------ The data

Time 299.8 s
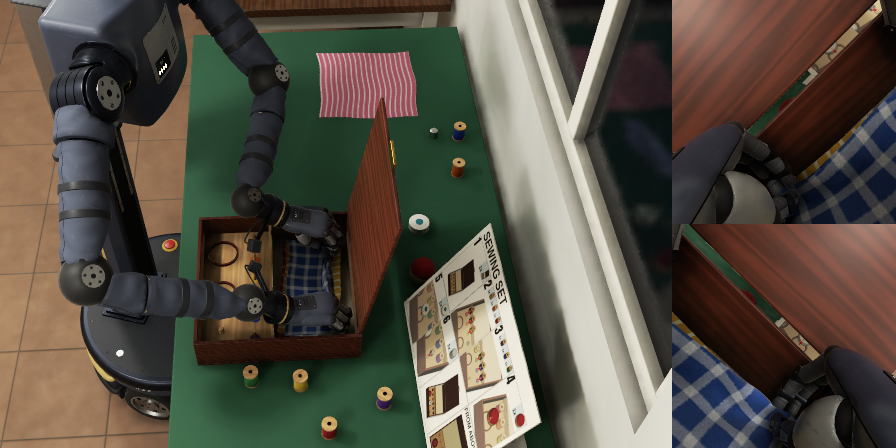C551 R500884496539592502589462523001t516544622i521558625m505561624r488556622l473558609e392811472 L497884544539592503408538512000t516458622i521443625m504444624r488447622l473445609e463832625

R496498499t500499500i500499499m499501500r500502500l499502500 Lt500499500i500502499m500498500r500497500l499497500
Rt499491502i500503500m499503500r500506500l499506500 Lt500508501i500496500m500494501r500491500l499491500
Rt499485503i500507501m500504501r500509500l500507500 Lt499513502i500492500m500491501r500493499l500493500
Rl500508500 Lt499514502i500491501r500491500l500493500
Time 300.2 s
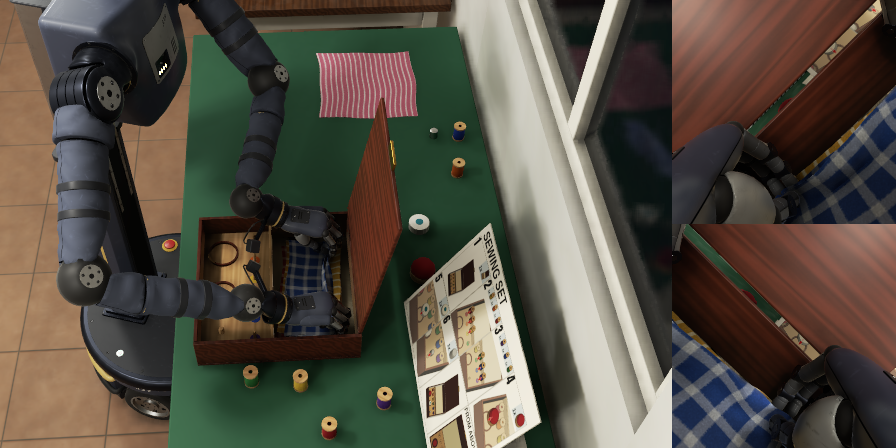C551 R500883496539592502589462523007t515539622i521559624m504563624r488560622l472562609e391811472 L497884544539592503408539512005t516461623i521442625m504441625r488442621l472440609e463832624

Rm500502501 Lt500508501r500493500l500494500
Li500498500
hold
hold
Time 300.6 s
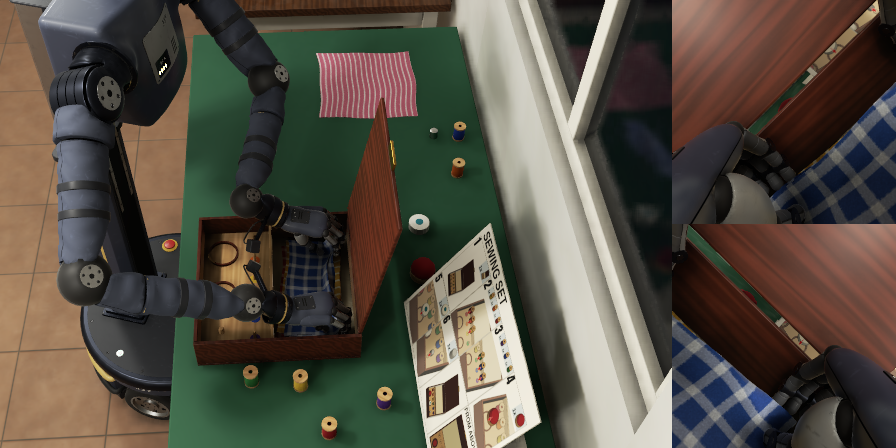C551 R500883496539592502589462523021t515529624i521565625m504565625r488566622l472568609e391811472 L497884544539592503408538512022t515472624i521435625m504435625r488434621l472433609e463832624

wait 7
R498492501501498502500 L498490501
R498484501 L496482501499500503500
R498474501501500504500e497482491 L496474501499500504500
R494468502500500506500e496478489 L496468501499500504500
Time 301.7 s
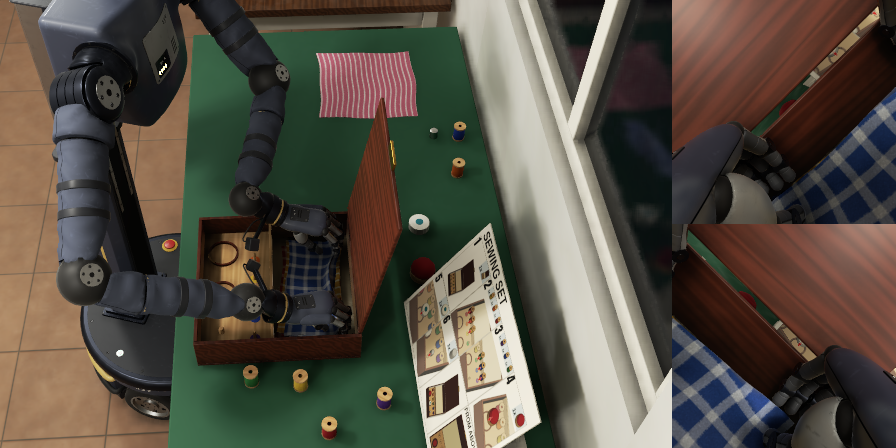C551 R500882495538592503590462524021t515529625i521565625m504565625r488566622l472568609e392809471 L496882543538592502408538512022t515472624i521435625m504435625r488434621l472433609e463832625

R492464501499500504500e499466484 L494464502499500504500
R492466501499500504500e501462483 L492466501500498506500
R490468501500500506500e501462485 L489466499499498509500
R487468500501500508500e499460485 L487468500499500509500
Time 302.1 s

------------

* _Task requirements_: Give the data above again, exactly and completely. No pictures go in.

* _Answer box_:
Time 299.8 s
C551 R500884496539592502589462523001t516544622i521558625m505561624r488556622l473558609e392811472 L497884544539592503408538512000t516458622i521443625m504444624r488447622l473445609e463832625

R496498499t500499500i500499499m499501500r500502500l499502500 Lt500499500i500502499m500498500r500497500l499497500
Rt499491502i500503500m499503500r500506500l499506500 Lt500508501i500496500m500494501r500491500l499491500
Rt499485503i500507501m500504501r500509500l500507500 Lt499513502i500492500m500491501r500493499l500493500
Rl500508500 Lt499514502i500491501r500491500l500493500
Time 300.2 s
C551 R500883496539592502589462523007t515539622i521559624m504563624r488560622l472562609e391811472 L497884544539592503408539512005t516461623i521442625m504441625r488442621l472440609e463832624

Rm500502501 Lt500508501r500493500l500494500
Li500498500
hold
hold
Time 300.6 s
C551 R500883496539592502589462523021t515529624i521565625m504565625r488566622l472568609e391811472 L497884544539592503408538512022t515472624i521435625m504435625r488434621l472433609e463832624

wait 7
R498492501501498502500 L498490501
R498484501 L496482501499500503500
R498474501501500504500e497482491 L496474501499500504500
R494468502500500506500e496478489 L496468501499500504500
Time 301.7 s
C551 R500882495538592503590462524021t515529625i521565625m504565625r488566622l472568609e392809471 L496882543538592502408538512022t515472624i521435625m504435625r488434621l472433609e463832625

R492464501499500504500e499466484 L494464502499500504500
R492466501499500504500e501462483 L492466501500498506500
R490468501500500506500e501462485 L489466499499498509500
R487468500501500508500e499460485 L487468500499500509500
Time 302.1 s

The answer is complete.